Kami tidak benar-benar bertemu. Saya hanya melihatnya melalui jendela kaca sebesar 20 x 20 cm. Tina ada di dalam kamar itu, dengan tubuh terbalut jaket tebal, jaket yang dikunci untuk membatasi gerakannya. Saya menyapanya. "Tina, ini saya, Emiliana. " Tina, yang semula sibuk bercakap sendiri, melihat ke arah saya, tersenyum sebentar, kemudian berteriak "Saya ingin pulang. Pulang."

Saya cuma bisa menggigit bibir, menahan tangis, sambil berusaha tersenyum "Ya Tina, besok kita pulang. Kalau kamu sudah sembuh, kita pulang."

Suster penjaga meminta saya menyudahi pertemuan, karena tampaknya emosi Tina tidak dalam kondisi bisa bertemu orang lain. Saya mengikutinya keluar ruangan.

Itu kali terakhir saya bertemu Tina. Beberapa kali saya mencoba menelpon teman relawan, tapi hanya pemberitahuan salah nomor yang saya terima. Saya tidak bisa mengingat di mana rumah Tina, karena waktu datang ke sana, saya di antar dengan mobil teman relawan.
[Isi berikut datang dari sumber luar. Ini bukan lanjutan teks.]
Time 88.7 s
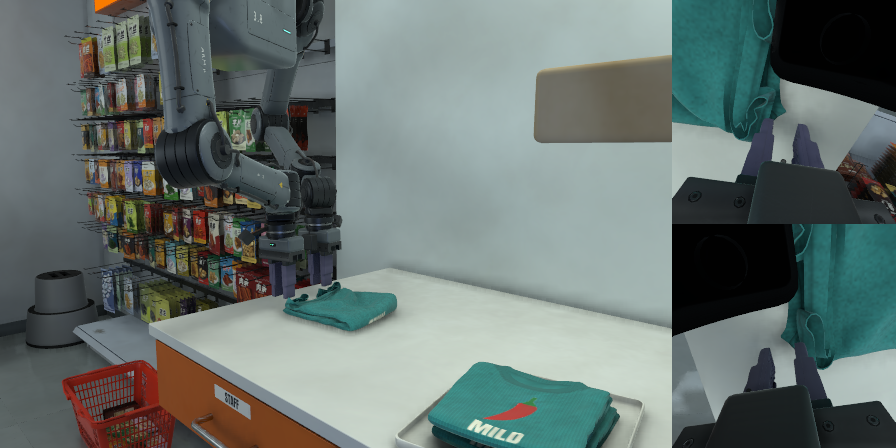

Tahukah kamu, betapa beruntungnya kamu memiliki keluarga dan teman yang mengasihimu ?
Saturday, December 04, 2004

Teh Pahit, Kopi Manis

Suatu saat, saya makan dengan serombongan orang Indonesia. Di akhir hidangan, keluarlah teh hangat sebagai penutup. English tea, bukan teh hijau. Mbak pelayan menawarkan gula (dalam bentuk blok, seukuran 1.5 cm) untuk kami. Tiap orang meminta 2 blok gula, dan mencicipi teh masing-masing. Merasa kurang manis, saya diminta untuk memintakan gula lagi ke pelayan. Tiga kali mbak pelayan menghampiri meja kami mengantarkan gula, akhirnya semangkuk besar gula ditaruh di meja kami.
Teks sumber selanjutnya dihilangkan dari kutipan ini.